Did You Know? . . . Some Ford Keyhead Remote Transmitters Can Be Replaced by Keyfobs

Beginning with the 2007 model year, Ford started using remote transmitters integrated with the key blade (aka “keyhead remotes”) for the keyless entry systems installed on many Ford, Lincoln and Mercury vehicles. These keyhead remotes came in 3-button and 4-button versions. The original keyhead remotes were Omron products and had the FCC ID OUC6000022 on the case.

See Ford’s first-generation keyhead style remotes at this link.

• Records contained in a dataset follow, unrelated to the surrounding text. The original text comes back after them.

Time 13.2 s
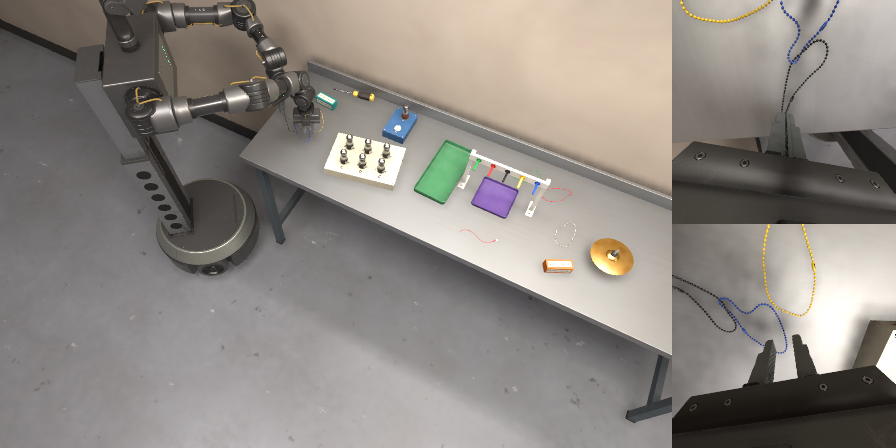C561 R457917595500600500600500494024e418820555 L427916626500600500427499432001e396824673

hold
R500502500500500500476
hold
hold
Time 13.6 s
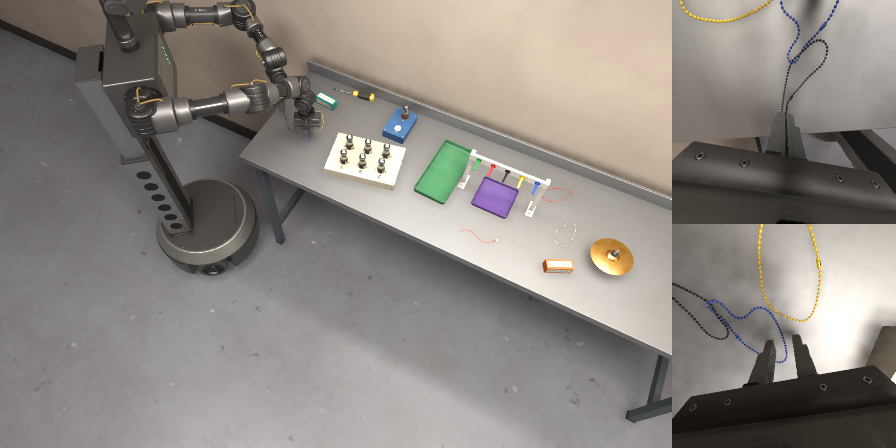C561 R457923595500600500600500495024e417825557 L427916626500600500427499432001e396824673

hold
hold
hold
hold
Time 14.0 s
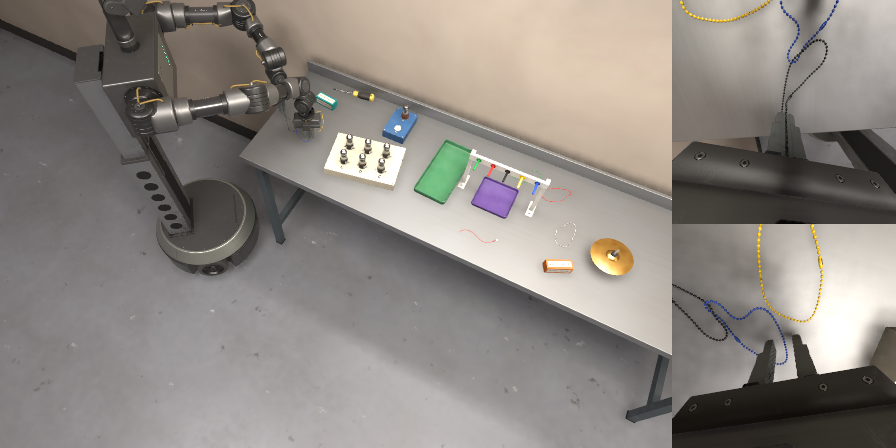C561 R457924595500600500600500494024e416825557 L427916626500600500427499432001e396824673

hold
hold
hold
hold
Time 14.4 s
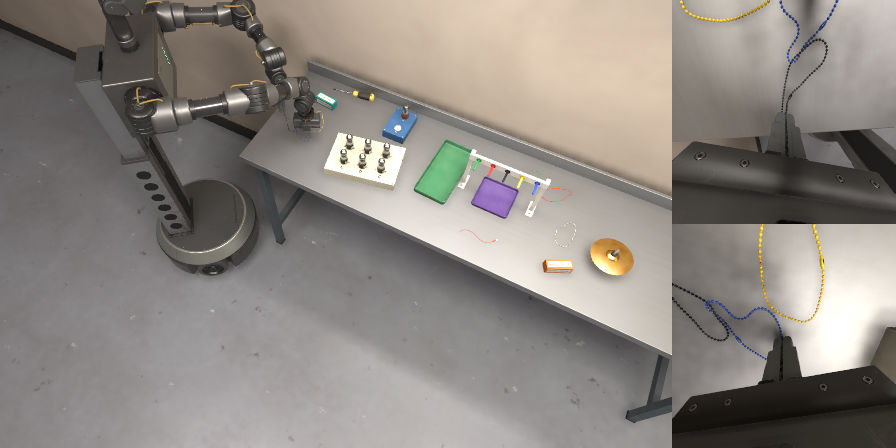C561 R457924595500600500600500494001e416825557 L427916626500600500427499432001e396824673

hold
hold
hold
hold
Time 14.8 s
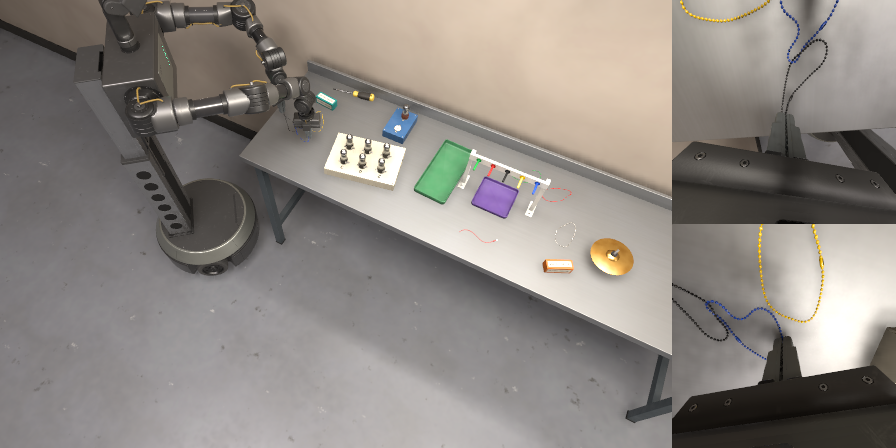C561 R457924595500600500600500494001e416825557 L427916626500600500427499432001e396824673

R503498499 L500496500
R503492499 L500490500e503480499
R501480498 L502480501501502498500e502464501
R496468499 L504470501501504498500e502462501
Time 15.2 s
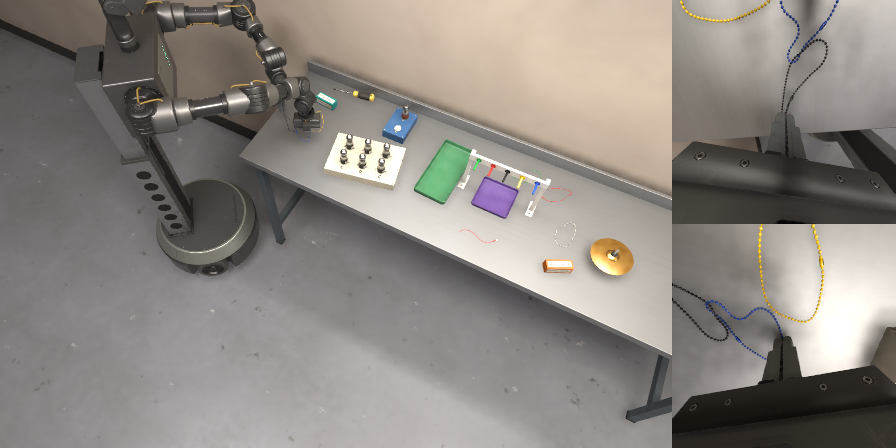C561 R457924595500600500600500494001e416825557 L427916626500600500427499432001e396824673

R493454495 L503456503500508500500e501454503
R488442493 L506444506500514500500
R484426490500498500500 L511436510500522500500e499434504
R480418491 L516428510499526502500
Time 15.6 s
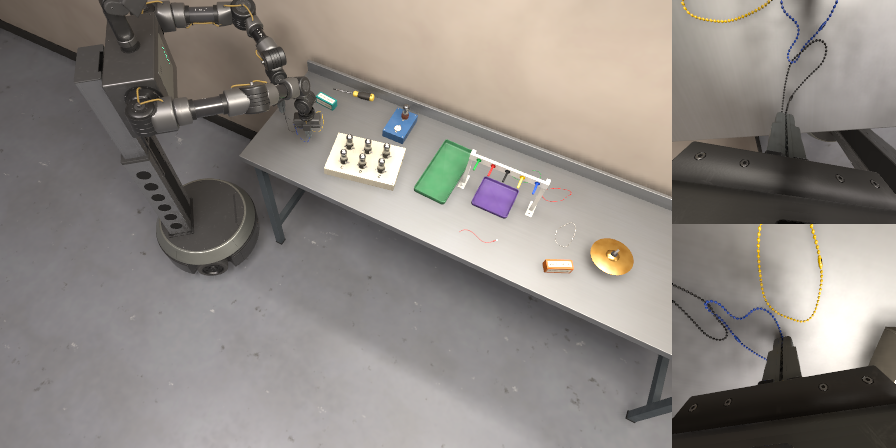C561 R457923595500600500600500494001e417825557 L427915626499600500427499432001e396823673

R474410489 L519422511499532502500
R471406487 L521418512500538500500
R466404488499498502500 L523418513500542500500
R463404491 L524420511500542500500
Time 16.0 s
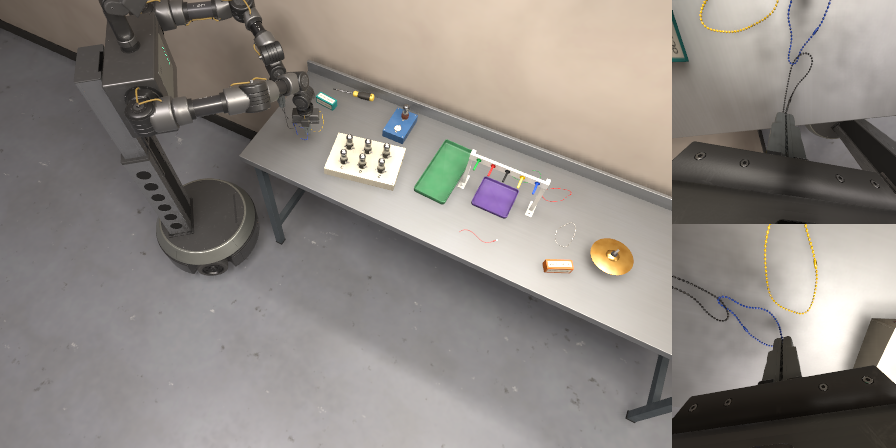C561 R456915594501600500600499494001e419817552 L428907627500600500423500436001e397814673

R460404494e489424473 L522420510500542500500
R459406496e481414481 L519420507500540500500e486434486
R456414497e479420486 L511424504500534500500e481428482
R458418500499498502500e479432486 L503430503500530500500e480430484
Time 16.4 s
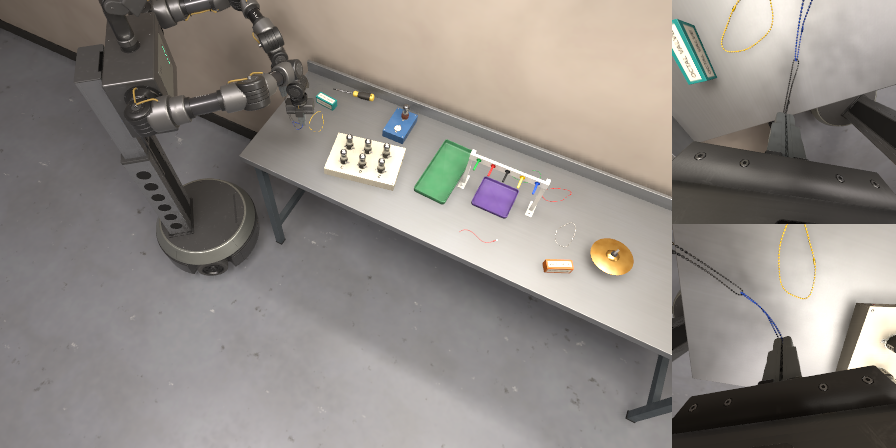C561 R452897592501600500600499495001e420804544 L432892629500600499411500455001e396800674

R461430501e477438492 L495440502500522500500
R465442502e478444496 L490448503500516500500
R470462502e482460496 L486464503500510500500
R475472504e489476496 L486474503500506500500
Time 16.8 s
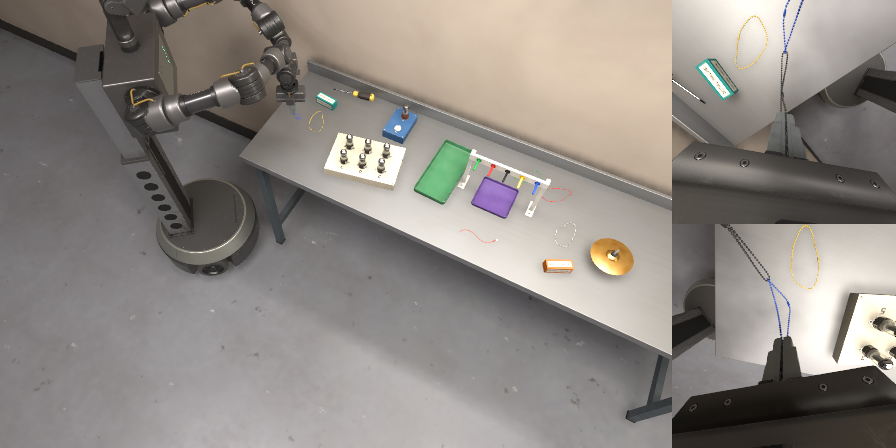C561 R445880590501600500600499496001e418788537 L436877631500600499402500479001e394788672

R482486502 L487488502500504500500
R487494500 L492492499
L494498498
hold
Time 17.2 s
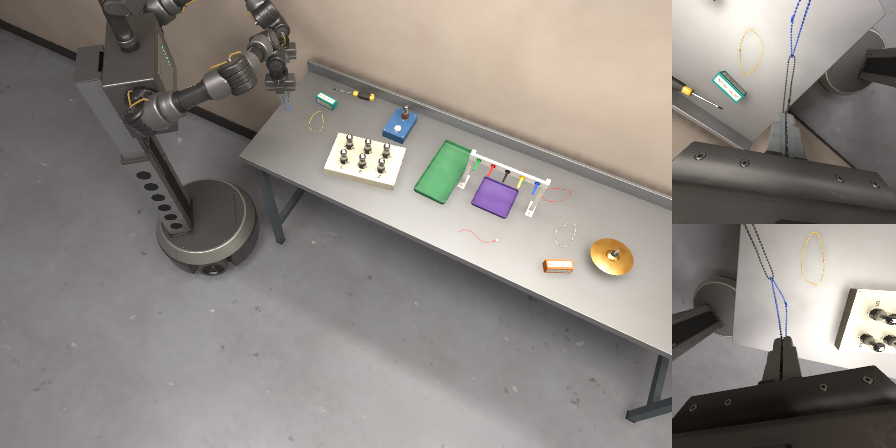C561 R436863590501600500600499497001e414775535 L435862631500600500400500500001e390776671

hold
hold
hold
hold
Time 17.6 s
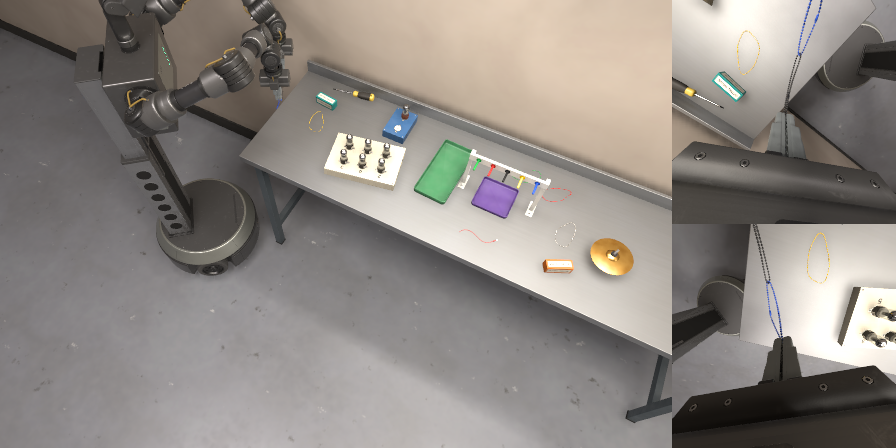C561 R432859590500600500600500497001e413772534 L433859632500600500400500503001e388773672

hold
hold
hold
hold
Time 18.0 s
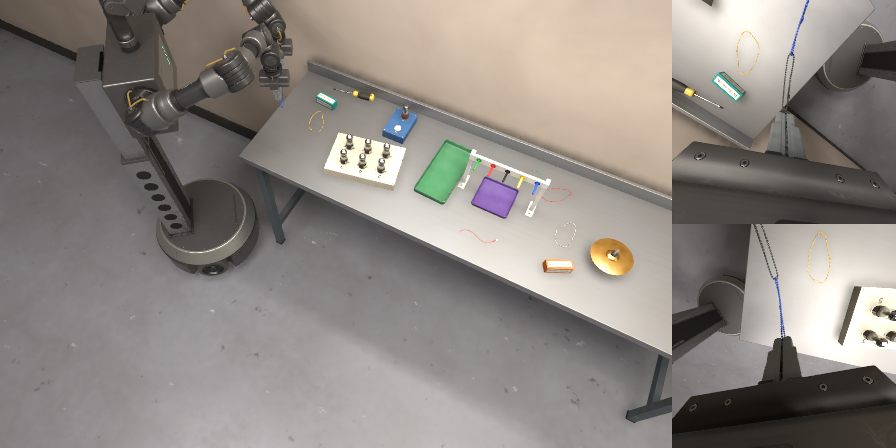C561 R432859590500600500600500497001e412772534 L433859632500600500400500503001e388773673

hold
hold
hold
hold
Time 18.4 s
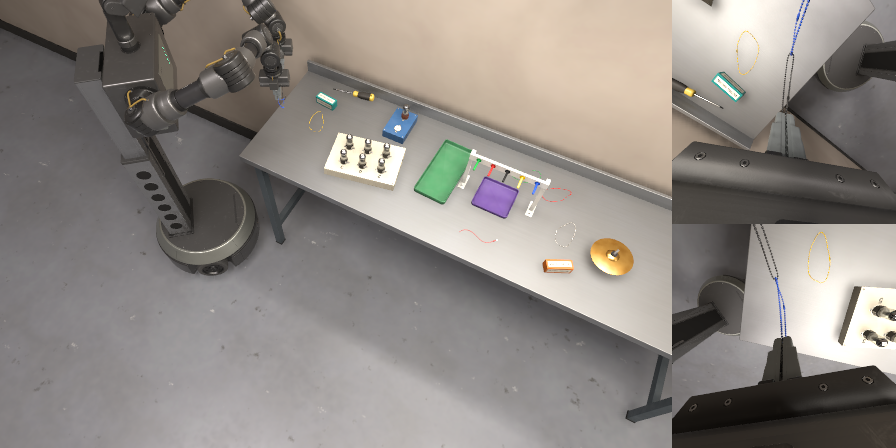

Many consumers do not like the keyhead remotes because they are very big. They can be uncomfortable in your pocket and poke holes in your jeans. What most people do not realize is that stand-alone 3-button and 4-button Ford keyfobs can be programmed to work with vehicles that originally came with these keyhead remotes. Even though the keyfobs were made for Ford by a different manufacturer (TRW), the electronics inside function the same.

See Ford’s compatible keyfob remotes on sale at this link.

I know one Ford owner who has programmed a couple of replacement keyfobs for his Ford Flex. When he leaves the car, he hides the big honking keyhead remote in the console and then locks the car with his keyfob. This way he does not need to carry any key in his pocket. Of course, he keeps a backup key at home in case his keyfob ever fails to work.

Two important notes about programming a replacement keyfob for vehicles that originally came with a keyhead remote:
1. The programming procedure requires two working keys rather than just one.
2. Keyfobs will not work the remote functions of Ford’s new-style keyhead remotes with the laser-cut, high-security key blades.